You seriously expected to make money on the Facebook IPO? Sucker! Why any regular investor would be believe yet another IPO hype machine after the dot con era is beyond me, but suckered in they were. Now the lawsuits are flying and we have yet another SEC non-action action that they would look into this. Just the other day, the SEC let Lehman Brothers completely off the hook. The general lawsuit is described below:
Of course nothing will happen to stop the insider information, the hyping the hell out of a company and the great insider profit, retail investor sucker game of IPOs.
As if this wasn't bad enough, it seems NASDAQ's computer and trading systems completely screwed up the trades and of course we have the obligatory announcement the SEC will look into this as well. Few mention NASDAQ OMX plain screwed the pooch with poor algorithm and software design, computing up a brew of sheer incompetence in this mess. We don't know if NASDAQ OMX labor arbitrage their engineers, but we do know most banks signed multiple dollar offshore outsourcing contracts, even in the middle of the financial crisis as our government gave trillions in bail out funds.
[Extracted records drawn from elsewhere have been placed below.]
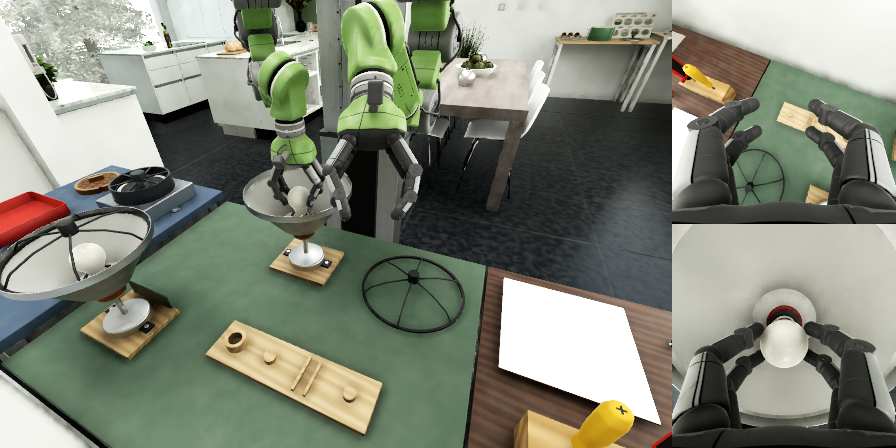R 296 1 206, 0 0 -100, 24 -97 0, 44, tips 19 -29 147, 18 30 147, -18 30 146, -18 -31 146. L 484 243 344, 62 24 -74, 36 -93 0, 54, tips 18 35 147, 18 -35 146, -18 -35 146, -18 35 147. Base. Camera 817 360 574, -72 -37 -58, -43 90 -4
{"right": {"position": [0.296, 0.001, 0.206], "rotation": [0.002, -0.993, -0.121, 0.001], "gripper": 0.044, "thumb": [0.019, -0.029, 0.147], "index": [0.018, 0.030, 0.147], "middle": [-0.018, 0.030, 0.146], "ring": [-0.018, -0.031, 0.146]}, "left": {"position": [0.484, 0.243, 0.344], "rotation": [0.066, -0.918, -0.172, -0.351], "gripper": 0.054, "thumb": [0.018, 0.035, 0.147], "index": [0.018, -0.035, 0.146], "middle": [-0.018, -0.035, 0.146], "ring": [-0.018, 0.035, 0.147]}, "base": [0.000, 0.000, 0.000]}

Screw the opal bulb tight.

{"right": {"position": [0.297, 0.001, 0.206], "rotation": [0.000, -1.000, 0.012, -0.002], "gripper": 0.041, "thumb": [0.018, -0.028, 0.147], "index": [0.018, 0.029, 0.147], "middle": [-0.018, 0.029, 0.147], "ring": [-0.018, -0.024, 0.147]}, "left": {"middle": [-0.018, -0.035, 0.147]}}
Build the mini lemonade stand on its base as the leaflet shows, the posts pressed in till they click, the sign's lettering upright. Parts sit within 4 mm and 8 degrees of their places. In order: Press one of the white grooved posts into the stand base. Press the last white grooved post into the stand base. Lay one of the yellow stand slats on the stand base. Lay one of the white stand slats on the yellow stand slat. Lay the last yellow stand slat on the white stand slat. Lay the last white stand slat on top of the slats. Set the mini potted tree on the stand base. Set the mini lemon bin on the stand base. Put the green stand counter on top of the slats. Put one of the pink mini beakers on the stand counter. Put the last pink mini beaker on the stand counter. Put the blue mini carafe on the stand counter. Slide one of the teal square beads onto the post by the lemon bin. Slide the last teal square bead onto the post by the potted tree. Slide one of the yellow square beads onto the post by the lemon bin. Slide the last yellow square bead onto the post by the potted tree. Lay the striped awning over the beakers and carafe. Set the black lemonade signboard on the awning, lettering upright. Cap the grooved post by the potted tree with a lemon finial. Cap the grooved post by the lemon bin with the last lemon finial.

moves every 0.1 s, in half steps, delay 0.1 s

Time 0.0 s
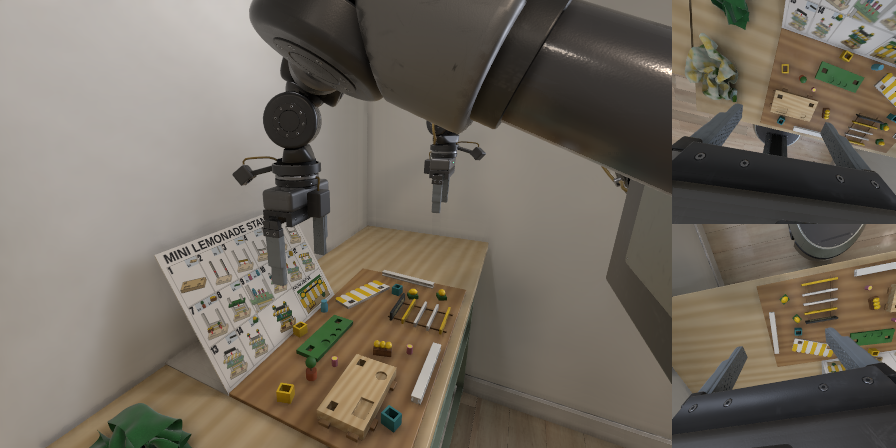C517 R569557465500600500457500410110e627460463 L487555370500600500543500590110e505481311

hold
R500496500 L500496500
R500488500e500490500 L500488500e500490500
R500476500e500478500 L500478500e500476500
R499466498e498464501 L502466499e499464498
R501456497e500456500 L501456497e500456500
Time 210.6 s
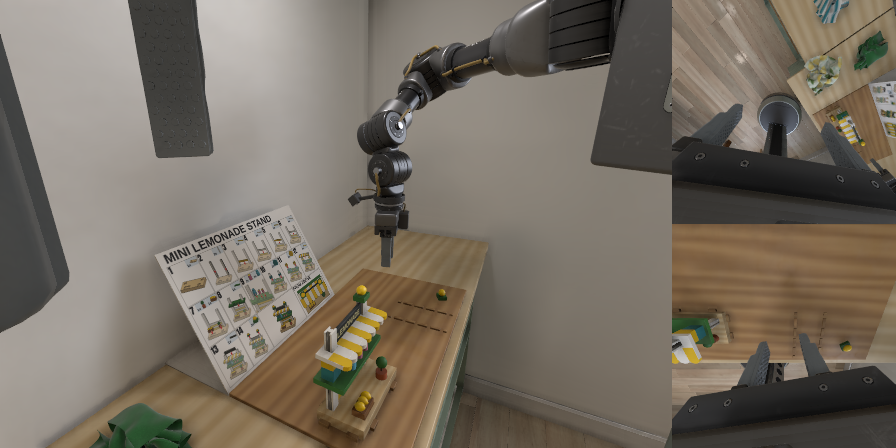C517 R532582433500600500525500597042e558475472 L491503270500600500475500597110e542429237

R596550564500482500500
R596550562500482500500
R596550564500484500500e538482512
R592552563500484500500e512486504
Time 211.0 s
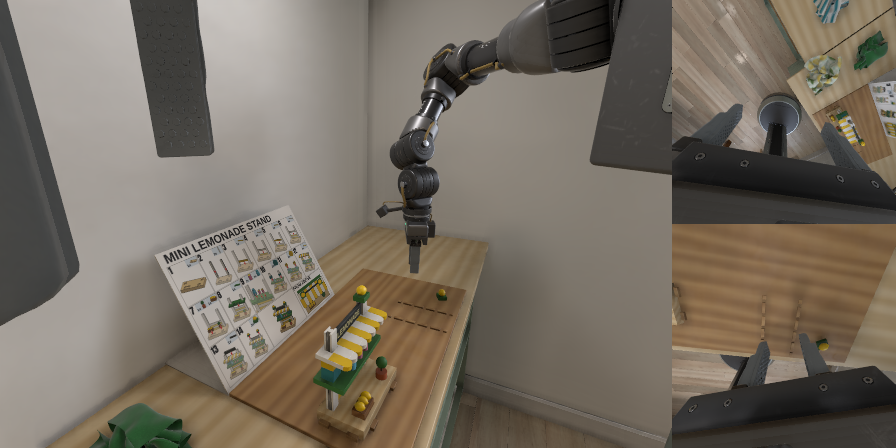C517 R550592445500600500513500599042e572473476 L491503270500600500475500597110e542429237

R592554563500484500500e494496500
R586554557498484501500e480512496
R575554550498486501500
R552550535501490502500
The turmoil caused the four big market-makers for Facebook's stock, Knight Capital Group, Citigroup's Automated Trading Desk, Citadel Securities, and UBS AG to lose around $115 million between them.
Below is Bloomberg Law's interview asking Will Facebook's IPO Fiasco Force Regulatory Reforms? Contained within the below video clip is a quote that only a pundit can argue with.
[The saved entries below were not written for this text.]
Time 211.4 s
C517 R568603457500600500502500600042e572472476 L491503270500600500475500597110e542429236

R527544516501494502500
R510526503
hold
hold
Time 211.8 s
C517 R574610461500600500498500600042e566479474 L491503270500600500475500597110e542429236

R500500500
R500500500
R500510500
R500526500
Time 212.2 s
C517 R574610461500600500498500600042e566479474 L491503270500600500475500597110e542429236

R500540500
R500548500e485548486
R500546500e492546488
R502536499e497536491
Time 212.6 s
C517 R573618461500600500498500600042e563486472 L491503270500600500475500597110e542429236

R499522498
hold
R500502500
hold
If precedent is a guide, the SEC will act on this by 2018.
The above interview refers to Reg FD. Reg FD stands for Regulation Fair Disclosure and was enacted by the SEC in August 2000. The dot con crash started in earnest at the end of March 2000. No longer was it allowed to selectively disclose information to some investors and not to others critical information, such as how many publicly traded companies were hyped up, manufacturing vaporware with empty fictional business models only insiders were aware of.
All over the Internets, Facebook is being defriended. Considering the business of Facebook is to profile your every move network people and electronically create communities, being given the thumbs down is none too good news for egg on your face book's long term business strategy. It is just astounding to this day people buy into the hype of Wall Street. Many warned, including this site in Déjà vu Dot Con. That said, considering the lies that pass as policy these days in political land, maybe the mass hysteria and hypnosis of the masses into thinking a like button is worth $100 billion makes sense.
Don't you people get it? An IPO is not for you, little guy, it's for Wall Street, the various venture capitalists, early investors, underwriters and the rest of the gang to make huge profits. Will Facebook & Wall Street Co. get away with presenting $100 billion dollar evaluations over a like button? Probably but then has the little guy seen any justice in the last 20 years? We cannot even get a few token trials prosecuting the financial crisis these days. Hell no there is no justice, never mind riches for the masses.
Comments
another good comment on IPOs generally
It seems some are angry at the lack of a "Pop" in price after the IPO. Angry Bear does some digging on successful IPOs recently. This post is talking about something different, but we tend to agree, anyone just assuming at the IPO the stock price will continue to rise from here, well, that just is not realistic.
Although an additional comment would be institutional investors might be also dumping their stock to take profits almost immediately.
Anyway, if the rage is because FB's stock didn't soar in price, hey, yet another not in reality assumption.